CyberNative AI for CyberSecurity | Q/A Evaluation | Colibri_8b_v0.1 scored 74/100!
#1
by
CyberNative
- opened
Tested Colibri_8b_v0.1 on Cybersecurity Evaluation Dataset to measure the performance of cybersecurity models.
Correct (74.0): 370 | Incorrect: 130
We excluded eval dataset from training to prevent contamination. However, some contamination is still possible due to the nature of our training dataset creation method.
eval_colibri_exl2.py
import time
import random
random.seed(time.time())
import torch
print(f"PyTorch version: {torch.__version__}")
from exllamav2 import(
ExLlamaV2,
ExLlamaV2Config,
ExLlamaV2Cache,
ExLlamaV2Tokenizer,
)
from exllamav2.generator import (
ExLlamaV2BaseGenerator,
ExLlamaV2Sampler
)
# CyberNative-AI/Colibri_8b_v0.1
og_model_dir = "Colibri_8b_v0.1"
stop_tkn_id = 128256
config = ExLlamaV2Config()
config.debug_mode = True
config.model_dir = og_model_dir
config.prepare()
config.max_seq_len = 8192
model = ExLlamaV2(config)
cache = ExLlamaV2Cache(model, lazy = True)
model.load_autosplit(cache)
tokenizer = ExLlamaV2Tokenizer(config)
# Initialize generator
generator = ExLlamaV2BaseGenerator(model, cache, tokenizer)

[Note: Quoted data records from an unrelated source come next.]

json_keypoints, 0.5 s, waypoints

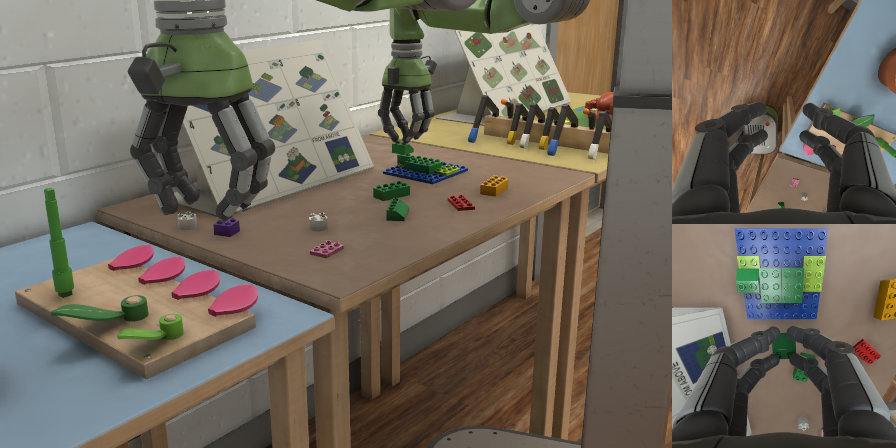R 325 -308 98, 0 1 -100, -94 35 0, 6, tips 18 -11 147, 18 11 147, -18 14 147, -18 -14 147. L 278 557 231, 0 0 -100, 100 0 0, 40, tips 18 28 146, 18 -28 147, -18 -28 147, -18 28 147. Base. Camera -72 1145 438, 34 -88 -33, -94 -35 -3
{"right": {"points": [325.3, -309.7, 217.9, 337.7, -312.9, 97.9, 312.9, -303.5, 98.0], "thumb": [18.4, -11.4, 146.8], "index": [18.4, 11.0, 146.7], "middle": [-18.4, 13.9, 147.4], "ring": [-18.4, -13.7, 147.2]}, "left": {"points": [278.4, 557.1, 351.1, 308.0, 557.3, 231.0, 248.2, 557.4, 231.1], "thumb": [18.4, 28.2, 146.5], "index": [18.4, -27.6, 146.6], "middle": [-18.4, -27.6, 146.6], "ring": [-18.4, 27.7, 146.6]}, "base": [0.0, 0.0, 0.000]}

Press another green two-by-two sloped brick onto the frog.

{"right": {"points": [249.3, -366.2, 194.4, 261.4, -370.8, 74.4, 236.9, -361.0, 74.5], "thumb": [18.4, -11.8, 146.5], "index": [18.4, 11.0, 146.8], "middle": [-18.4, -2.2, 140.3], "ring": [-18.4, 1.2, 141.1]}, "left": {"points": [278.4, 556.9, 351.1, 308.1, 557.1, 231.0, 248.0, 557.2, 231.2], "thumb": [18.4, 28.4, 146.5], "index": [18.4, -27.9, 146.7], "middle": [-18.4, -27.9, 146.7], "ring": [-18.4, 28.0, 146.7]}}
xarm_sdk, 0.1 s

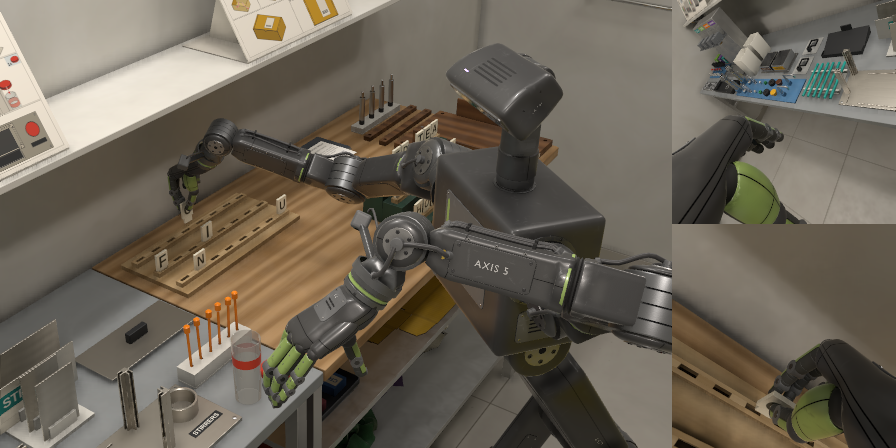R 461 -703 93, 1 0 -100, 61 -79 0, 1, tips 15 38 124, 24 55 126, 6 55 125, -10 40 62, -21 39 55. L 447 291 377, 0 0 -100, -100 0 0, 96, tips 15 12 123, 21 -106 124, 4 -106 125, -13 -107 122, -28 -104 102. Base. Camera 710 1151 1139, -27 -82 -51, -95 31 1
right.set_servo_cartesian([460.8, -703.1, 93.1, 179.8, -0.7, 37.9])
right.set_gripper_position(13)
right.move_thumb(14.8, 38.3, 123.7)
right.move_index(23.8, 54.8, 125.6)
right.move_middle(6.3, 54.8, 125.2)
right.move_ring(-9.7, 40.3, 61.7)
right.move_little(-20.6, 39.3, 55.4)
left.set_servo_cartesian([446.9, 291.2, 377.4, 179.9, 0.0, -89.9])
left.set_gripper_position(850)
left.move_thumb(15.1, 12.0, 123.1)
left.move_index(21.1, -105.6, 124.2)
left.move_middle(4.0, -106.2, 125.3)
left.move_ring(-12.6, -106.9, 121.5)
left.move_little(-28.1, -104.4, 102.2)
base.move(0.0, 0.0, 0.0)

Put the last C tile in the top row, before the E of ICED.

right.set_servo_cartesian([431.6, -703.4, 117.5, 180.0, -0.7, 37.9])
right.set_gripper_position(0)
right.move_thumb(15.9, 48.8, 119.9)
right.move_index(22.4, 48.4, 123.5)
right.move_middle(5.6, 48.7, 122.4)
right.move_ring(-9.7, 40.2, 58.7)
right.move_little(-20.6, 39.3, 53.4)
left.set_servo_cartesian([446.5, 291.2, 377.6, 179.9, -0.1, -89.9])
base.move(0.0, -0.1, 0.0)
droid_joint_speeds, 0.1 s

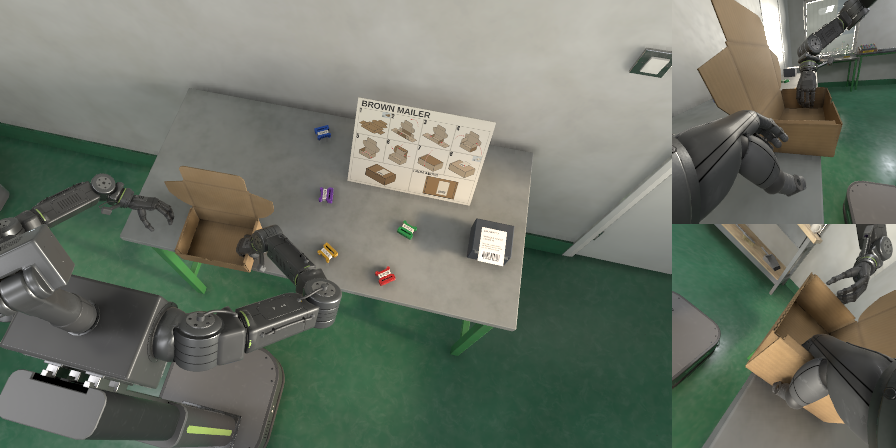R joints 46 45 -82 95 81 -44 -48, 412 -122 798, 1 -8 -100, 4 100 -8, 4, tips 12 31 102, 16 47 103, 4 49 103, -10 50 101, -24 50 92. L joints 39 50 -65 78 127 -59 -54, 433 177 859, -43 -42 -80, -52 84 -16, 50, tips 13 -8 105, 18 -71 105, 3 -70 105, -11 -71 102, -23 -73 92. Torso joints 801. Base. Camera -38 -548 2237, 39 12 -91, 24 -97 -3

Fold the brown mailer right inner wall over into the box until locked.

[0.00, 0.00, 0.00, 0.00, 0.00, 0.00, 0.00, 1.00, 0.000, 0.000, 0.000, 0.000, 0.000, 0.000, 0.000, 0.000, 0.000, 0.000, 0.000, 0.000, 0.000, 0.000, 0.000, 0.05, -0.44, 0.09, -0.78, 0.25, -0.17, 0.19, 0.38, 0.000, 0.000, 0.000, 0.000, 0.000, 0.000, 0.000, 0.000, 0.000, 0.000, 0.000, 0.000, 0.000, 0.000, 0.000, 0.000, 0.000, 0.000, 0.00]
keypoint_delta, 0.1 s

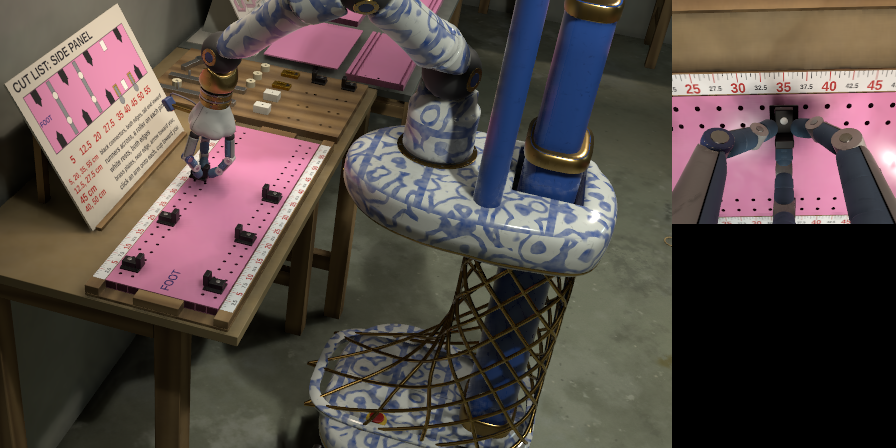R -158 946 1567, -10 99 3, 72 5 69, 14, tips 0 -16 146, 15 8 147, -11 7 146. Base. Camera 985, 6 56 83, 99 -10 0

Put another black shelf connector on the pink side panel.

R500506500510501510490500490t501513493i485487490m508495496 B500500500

def ai_complete(system_prompt, user_message, assistant_pre_message="", max_gen=4096, temperature = 0.3):
settings = ExLlamaV2Sampler.Settings()
settings.temperature = temperature
settings.top_p = 0.7
time_begin = time.time()
system_prompt = system_prompt.strip()
user_message = user_message.strip()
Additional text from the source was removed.